What emerges is therefore less a straightforward, unilinear escalation model and more a flexible multi-track framework – more an escalation scaffold than a ladder. For supervisors this has the advantage of maximising flexibility to respond to the specificities of each situation. But it also makes the ECB’s ‘enforcement reaction function’ harder for banks to understand and predict.
Climate Warning
The most prominent recent ECB enforcement action – and the one most closely associated with Elderson – relates to climate and environmental risk. Elderson reminded his audience that the ECB threatened to impose periodic penalty payments (PPPs, i.e. daily fines) on 18 banks if they did not improve their assessments of the materiality of climate risk. And he repeated his previous comment that ‘most banks have now submitted a meaningful materiality assessment.’ As I wrote in May, this implies that some banks have not and so will soon be fined. So far, however, the ECB has not publicly announced any sanctions.
Looking beyond the materiality assessments, Elderson confirmed that supervisors will follow a similar enforcement approach for the next stage of the climate risk process. The ECB has told banks to include climate and environmental risks in their governance, strategy and risk management by December 2023. Those not meeting supervisory expectations may again be given a fixed deadline to remedy any shortcomings, or risk daily fines.
That the ECB should reach again for the PPP tool is unsurprising. Indeed the logic of escalation requires the ECB to be at least as intrusive as during the first stage of the climate risk journey – or risk sending the message that it no longer cares as much. Which means banks cannot take much comfort at having passed the first stage of Elderson’s climate test.
See you in Court
Finally, and conscious that he was addressing an audience of lawyers, Elderson affirmed the ECB’s confidence in the legality of its enforcement actions. Ever since the ECB first imposed PPPs late last year rumours have circulated that some banks might challenge the decision in court.
Elderson’s message was simple: bring it on.
The ECB takes pains to ensure it abides by the requirements of EU law, he said.
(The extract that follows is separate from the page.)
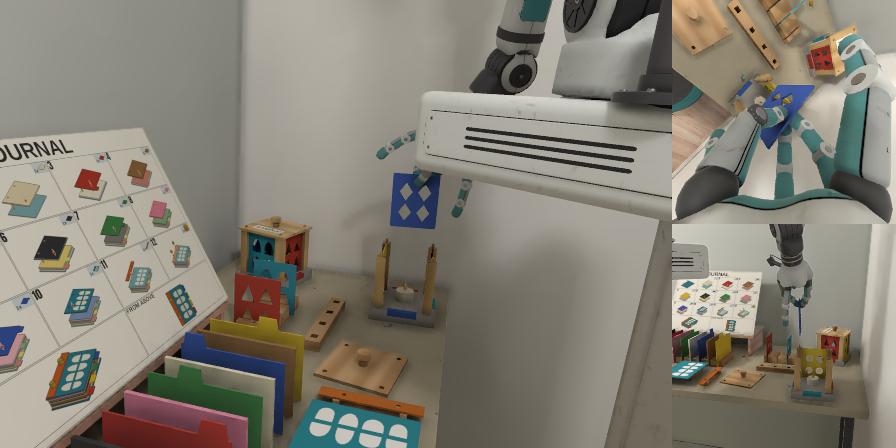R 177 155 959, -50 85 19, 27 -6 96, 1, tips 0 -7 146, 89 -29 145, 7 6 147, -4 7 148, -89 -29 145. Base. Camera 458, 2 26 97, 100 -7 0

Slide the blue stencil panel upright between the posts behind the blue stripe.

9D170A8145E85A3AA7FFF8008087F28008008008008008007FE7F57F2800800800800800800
It follows a coherent methodology in line with the principle of proportionality, and gives banks a right to be heard before decisions are taken. This makes the ECB confident that its decisions will be upheld in court – as they have, Elderson said, in most of the 100+ cases brought to the European Court of Justice. So the ECB ‘will not stop using our toolbox for fear of litigation’.
* Interestingly, Herman Kahn is also often credited as the first proponent of scenario analysis – a tool that ECB Supervisory Board Chair Claudia Buch has said banks should use to supplement their traditional risk models. Curious how far the ECB has apparently been influenced by this theorist of thermonuclear war.